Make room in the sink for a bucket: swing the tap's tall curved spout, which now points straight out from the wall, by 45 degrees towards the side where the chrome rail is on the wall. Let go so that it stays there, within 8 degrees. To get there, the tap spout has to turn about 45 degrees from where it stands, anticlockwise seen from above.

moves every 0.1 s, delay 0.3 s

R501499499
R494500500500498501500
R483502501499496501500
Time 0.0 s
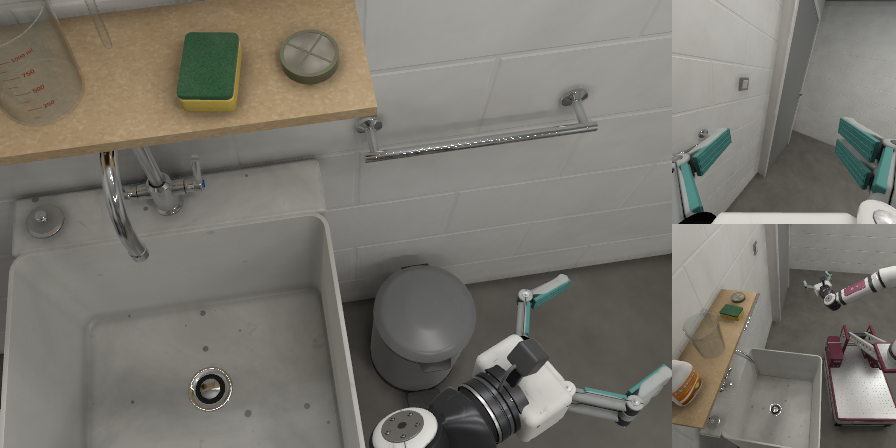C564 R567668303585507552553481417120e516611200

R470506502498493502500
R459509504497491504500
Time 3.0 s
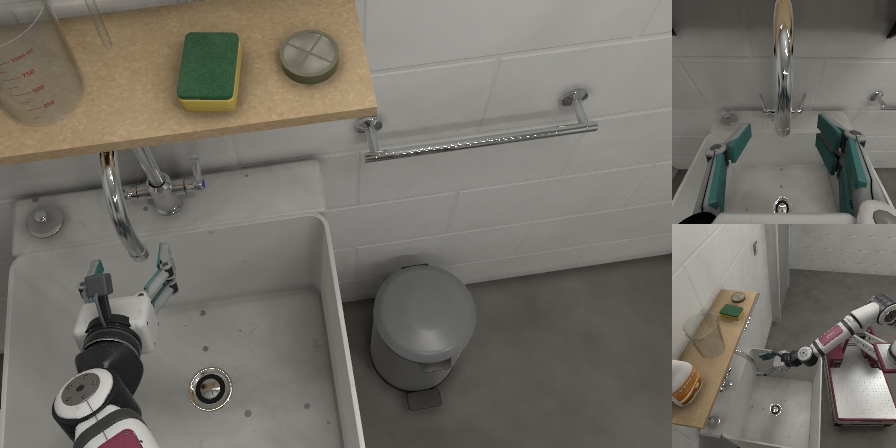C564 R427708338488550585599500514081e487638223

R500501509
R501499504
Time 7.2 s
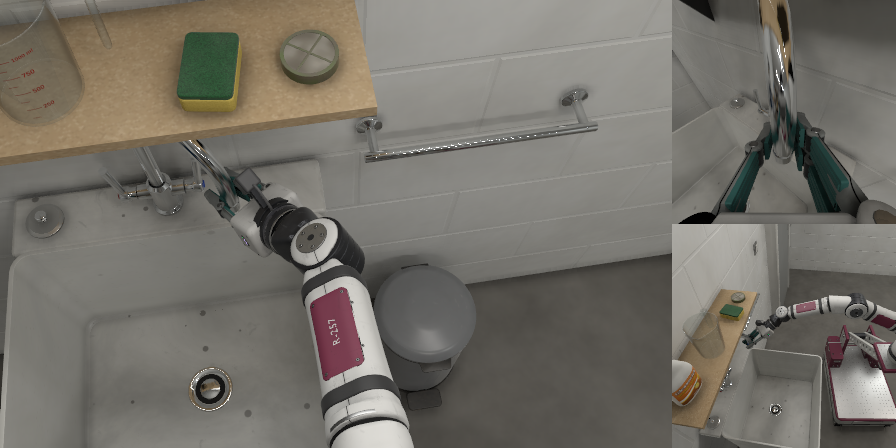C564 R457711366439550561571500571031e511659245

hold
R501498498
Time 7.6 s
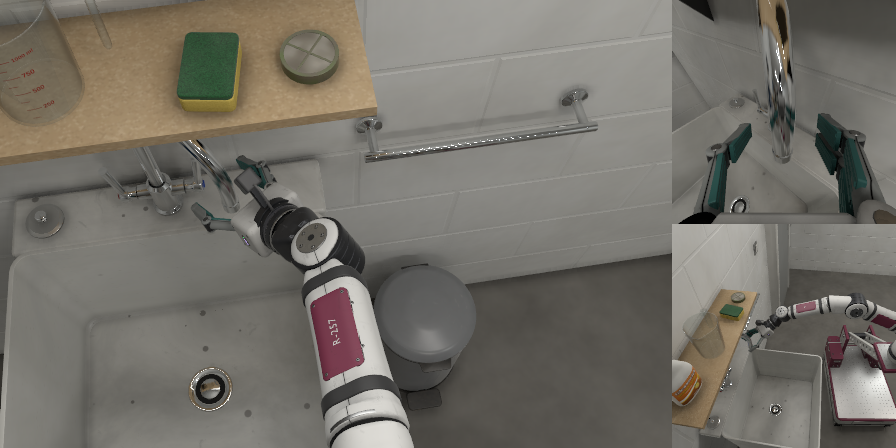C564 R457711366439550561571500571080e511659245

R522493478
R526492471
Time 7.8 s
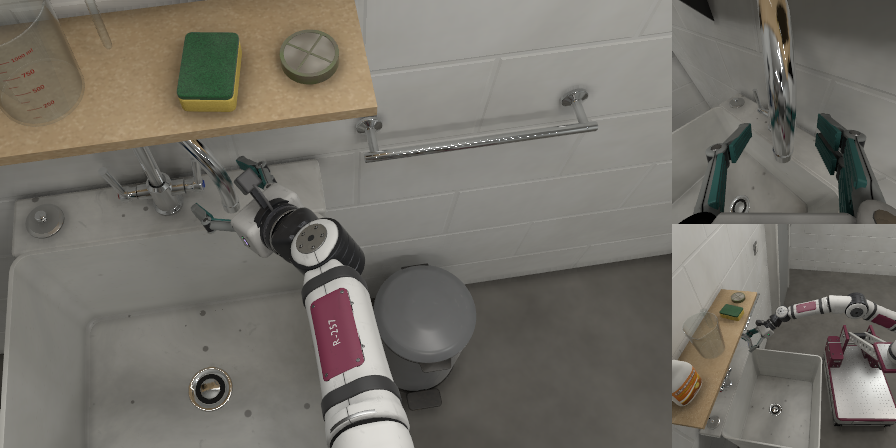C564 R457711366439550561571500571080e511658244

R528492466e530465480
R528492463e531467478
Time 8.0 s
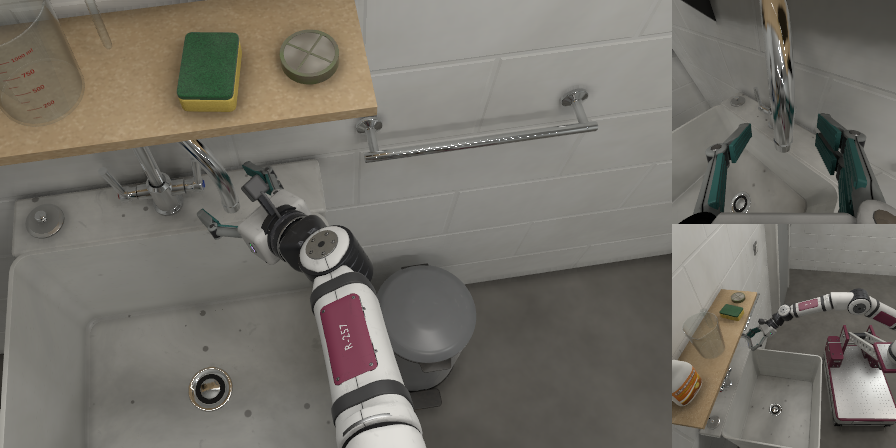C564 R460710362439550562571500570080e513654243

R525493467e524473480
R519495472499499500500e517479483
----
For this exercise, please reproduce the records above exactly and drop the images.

Make room in the sink for a bucket: swing the tap's tall curved spout, which now points straight out from the wall, by 45 degrees towards the side where the chrome rail is on the wall. Let go so that it stays there, within 8 degrees. To get there, the tap spout has to turn about 45 degrees from where it stands, anticlockwise seen from above.

moves every 0.1 s, delay 0.3 s

R501499499
R494500500500498501500
R483502501499496501500
Time 0.0 s
C564 R567668303585507552553481417120e516611200

R470506502498493502500
R459509504497491504500
Time 3.0 s
C564 R427708338488550585599500514081e487638223

R500501509
R501499504
Time 7.2 s
C564 R457711366439550561571500571031e511659245

hold
R501498498
Time 7.6 s
C564 R457711366439550561571500571080e511659245

R522493478
R526492471
Time 7.8 s
C564 R457711366439550561571500571080e511658244

R528492466e530465480
R528492463e531467478
Time 8.0 s
C564 R460710362439550562571500570080e513654243

R525493467e524473480
R519495472499499500500e517479483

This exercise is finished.